One last extension of our results is that our targeted ciphers can be used in a straightforward way to solve the domain completion problem, recently introduced in [14] and further studied in [20], in which we wish to construct a cipher that stays consistent with a table of existing input-output mappings that were manually chosen. Specifically, our constructions can take the place of Cycle Slicer in the CSDC algorithm of [20], resulting in efficiency gains in that setting.

Looking forward, an obvious question is whether other well-known cipher design techniques can be modified to directly support targeting. For example, Feistel-based ciphers are widely used and, in fact, the standardized FPE schemes are Feistel-based, so it would be convenient if they could be made to support targeting with simple modifications. Unfortunately, this seems unlikely.

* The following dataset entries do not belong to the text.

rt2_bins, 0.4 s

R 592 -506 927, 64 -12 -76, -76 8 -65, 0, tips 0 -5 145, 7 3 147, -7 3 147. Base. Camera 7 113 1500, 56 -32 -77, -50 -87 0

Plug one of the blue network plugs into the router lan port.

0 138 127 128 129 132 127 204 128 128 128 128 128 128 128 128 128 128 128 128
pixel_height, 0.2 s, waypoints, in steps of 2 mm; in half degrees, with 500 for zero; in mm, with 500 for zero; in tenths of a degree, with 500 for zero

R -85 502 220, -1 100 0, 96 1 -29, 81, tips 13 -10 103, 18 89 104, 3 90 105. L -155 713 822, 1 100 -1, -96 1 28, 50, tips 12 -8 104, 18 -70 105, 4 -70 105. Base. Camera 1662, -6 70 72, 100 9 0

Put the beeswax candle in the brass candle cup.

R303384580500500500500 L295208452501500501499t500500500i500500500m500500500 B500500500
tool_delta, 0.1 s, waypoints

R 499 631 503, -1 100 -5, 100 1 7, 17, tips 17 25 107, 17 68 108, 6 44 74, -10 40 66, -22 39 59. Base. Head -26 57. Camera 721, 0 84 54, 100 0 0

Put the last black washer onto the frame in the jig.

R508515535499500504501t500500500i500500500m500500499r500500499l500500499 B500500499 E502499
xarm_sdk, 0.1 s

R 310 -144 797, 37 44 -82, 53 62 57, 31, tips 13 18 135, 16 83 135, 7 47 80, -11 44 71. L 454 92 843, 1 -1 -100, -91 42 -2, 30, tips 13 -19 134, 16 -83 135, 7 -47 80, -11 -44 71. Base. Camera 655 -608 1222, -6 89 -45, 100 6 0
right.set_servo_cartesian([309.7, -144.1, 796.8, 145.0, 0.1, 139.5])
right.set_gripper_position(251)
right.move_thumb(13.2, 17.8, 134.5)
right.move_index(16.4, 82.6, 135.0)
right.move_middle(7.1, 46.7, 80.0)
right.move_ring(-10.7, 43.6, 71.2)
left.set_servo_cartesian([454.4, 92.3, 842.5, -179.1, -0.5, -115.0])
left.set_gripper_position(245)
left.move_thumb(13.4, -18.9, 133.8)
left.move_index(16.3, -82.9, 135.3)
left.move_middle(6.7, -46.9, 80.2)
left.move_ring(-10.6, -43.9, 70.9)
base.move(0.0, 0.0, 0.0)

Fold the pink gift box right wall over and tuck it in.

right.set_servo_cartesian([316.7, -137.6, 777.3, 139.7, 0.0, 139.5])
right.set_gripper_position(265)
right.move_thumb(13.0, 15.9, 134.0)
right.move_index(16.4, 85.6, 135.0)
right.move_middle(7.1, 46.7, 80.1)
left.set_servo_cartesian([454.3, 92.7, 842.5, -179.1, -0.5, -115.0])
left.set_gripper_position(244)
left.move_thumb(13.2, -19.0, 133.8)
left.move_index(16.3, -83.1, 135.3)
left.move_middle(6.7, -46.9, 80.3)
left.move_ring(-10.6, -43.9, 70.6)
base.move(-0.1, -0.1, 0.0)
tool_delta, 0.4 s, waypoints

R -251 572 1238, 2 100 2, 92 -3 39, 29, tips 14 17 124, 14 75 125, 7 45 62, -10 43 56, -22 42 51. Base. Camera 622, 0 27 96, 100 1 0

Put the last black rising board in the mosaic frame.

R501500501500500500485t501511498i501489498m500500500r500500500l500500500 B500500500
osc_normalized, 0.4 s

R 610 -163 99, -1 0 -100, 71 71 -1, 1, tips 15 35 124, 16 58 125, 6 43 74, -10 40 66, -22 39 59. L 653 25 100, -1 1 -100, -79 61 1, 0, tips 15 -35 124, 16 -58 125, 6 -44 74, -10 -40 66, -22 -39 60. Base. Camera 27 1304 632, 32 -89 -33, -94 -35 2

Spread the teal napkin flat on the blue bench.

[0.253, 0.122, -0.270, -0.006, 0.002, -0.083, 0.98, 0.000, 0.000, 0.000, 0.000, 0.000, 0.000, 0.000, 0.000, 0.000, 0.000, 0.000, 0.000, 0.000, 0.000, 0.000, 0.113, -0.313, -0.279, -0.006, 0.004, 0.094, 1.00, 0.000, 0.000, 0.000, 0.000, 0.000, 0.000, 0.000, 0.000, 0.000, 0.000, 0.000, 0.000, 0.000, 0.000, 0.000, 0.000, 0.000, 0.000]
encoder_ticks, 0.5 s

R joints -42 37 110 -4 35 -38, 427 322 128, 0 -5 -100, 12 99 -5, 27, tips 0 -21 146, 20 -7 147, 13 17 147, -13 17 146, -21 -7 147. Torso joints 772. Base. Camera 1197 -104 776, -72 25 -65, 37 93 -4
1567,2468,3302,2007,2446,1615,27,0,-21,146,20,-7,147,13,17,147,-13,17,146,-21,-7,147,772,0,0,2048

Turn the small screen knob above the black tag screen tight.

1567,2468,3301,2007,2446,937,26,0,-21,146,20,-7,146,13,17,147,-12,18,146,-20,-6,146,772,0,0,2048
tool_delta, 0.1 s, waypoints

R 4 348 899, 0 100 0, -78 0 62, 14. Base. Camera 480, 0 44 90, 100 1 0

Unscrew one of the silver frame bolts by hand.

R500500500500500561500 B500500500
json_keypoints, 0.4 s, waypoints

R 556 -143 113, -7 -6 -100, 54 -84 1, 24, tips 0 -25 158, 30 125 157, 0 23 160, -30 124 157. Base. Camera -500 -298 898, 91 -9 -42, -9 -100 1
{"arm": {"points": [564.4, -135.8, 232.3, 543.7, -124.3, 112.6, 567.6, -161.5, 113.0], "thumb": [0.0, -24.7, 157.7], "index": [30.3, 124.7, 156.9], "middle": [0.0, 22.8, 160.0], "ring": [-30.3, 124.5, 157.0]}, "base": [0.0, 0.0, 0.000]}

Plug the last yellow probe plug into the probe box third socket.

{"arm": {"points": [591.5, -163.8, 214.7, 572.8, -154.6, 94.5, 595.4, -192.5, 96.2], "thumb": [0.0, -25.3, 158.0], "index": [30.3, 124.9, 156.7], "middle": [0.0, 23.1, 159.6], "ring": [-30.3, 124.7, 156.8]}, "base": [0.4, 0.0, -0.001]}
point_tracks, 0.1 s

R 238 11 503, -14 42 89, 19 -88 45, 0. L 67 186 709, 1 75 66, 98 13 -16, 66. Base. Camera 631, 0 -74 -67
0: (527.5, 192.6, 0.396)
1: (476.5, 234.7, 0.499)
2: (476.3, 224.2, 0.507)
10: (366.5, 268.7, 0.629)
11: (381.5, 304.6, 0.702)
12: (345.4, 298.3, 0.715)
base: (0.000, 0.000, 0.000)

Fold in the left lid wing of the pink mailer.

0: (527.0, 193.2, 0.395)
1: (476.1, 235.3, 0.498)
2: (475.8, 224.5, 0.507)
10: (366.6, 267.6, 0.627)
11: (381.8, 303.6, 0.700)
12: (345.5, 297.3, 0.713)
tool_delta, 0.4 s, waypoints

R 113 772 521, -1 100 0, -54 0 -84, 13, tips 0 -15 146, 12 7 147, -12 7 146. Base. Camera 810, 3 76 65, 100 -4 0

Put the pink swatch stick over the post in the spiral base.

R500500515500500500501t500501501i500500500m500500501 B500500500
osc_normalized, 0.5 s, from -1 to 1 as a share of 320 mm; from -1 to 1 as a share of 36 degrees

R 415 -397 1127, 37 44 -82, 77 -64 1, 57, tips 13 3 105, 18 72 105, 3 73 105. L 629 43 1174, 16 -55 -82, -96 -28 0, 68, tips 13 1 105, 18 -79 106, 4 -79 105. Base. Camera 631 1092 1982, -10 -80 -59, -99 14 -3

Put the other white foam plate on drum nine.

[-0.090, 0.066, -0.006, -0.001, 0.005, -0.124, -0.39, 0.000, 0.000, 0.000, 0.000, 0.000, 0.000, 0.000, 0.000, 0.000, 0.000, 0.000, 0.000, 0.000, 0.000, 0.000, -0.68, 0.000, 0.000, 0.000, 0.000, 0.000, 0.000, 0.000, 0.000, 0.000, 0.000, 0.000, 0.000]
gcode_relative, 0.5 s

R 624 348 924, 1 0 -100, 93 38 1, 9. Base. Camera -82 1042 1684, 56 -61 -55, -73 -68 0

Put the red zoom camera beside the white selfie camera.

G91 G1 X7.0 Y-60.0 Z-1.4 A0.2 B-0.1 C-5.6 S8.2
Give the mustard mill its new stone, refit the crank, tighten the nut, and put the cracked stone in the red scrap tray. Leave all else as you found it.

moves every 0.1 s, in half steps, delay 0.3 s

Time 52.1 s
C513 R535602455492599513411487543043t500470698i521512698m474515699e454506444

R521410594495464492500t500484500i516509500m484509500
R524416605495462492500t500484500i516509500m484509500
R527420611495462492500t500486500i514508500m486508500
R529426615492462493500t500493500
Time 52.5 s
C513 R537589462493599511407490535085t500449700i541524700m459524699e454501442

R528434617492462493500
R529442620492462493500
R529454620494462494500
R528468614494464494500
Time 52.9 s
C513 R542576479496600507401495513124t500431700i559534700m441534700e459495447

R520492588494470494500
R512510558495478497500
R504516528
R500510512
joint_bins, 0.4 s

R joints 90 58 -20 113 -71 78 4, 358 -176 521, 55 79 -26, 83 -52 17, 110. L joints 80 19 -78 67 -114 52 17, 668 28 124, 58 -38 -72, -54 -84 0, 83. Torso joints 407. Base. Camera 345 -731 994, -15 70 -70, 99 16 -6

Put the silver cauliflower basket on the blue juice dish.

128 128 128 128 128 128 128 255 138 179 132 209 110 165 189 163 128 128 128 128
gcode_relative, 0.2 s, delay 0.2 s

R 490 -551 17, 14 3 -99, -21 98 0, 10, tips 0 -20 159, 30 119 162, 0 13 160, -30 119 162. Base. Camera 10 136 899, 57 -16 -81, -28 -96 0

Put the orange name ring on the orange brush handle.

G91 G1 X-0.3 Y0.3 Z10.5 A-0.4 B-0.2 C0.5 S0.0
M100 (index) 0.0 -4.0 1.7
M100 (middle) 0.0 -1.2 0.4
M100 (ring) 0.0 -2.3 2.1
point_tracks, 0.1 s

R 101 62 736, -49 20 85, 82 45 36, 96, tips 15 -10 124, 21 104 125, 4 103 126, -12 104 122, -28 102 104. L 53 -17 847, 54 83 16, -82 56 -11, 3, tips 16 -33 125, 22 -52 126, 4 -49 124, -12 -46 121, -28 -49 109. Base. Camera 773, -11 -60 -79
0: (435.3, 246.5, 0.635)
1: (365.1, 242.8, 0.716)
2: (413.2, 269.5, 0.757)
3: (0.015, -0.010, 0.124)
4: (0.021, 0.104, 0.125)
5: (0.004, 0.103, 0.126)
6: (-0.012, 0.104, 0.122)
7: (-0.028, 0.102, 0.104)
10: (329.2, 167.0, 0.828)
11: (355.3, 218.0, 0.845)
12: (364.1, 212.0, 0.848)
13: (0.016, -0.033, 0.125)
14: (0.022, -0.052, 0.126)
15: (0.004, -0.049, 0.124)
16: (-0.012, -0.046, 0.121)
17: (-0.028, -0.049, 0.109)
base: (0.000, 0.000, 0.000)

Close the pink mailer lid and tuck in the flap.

A card-shuffling view of Feistel is that the input points are cut into many piles, and then the bottom cards are dropped from the piles in different orderings depending on the internal random round function. Imagine some of the cards at the bottom of the cut piles are initially in positions in the target set \(\mathcal{S}\). These cards will end up near the bottom of the deck after one round of Feistel, but the positions near the bottom of the deck might not correspond to positions in \(\mathcal{S}\). Thus, we immediately lose our desired property of targeted ciphers that points in \(\mathcal{S}\) always stay in \(\mathcal{S}\) after each round.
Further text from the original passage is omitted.